We now face the need of handling messages in mule that contain a collection of items. In some cases they can be processed independently but in other cases they must be treated as whole for instance to create a summary of the result of processing each record or to execute operations on the whole initial collection or a subset of the initial collection. Sometimes we need to treat collections as a whole and by item in the same flow. Examples of this operations are splitting items in different collections or removing duplicate items.
We also need to simplify error handling for these kind of data integration use cases. Something desirable is that while processing items, in case there is an error, we can continue processing the remaining items instead of stopping everything.
One other aspect that we need to solve is how to handle collection with thousands (or millions) of elements which potentially won't fit into memory. So we need to add the capability to stream collection items during message processing.
As a SaaS developer I need to be able to retrieve a list, probably really big (collection streaming), of items from a provider, enrich each item and based on the enrichment split items in two different collections (collection splitting). After that, every X items I need to execute a bulk operation (items aggregation). At the end I need a summary of which record were correctly processed and which of them failed (per item error handling).
In order to solve this problem we want to create a new set of scopes and each of them will execute a different operation over the collection. For all of this scopes:
- Input is a payload with a collection or a streaming collection.
- Output is a streaming collection. An streaming collection will be a regular iterable / iterator (TBD) from the user perspective. (collection streaming)
- Output contains an Iterator of Record were T is the actual input collection item. Class record will keep track of the actual item and the state (recordVars) related to that item.
- All the scopes will execute child message processors on demand for handling collection streaming. This means that next message processor after the scope will iterate over the collection items, and on demand, each item will be executed through the scope. (collection streaming)
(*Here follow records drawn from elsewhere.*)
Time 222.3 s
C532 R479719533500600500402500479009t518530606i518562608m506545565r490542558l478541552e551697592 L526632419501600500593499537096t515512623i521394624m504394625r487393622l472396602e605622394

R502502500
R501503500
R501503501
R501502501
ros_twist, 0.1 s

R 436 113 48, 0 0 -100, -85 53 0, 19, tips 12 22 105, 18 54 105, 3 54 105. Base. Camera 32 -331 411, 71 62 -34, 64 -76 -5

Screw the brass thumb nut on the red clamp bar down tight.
- After processing an item through one of these scopes we will have the result as payload. This elements will also add state to the record which can be an ignore flag or a failed flag. Ignore flag indicate that an item was filtered out. Failed flag will indicate there was an error processing the item. The idea around this is to simplify summary creation at the end of the flow so we know exactly what happend with each of the items. Default behaviour will remain as in any other mule scope but we are going to provide a configuration option to enable this behaviour.
- Each scope understands OOTB the state of an item (value, ignore, fail) and will skip or process them accordingly (per item error handling).
- This functionality will initially go in a separate module which name it's still TBD. Tentative name is collection handling
Collection Operations (names may change):
- Foraech: For each item do something. Similar to current foreach, but streams results.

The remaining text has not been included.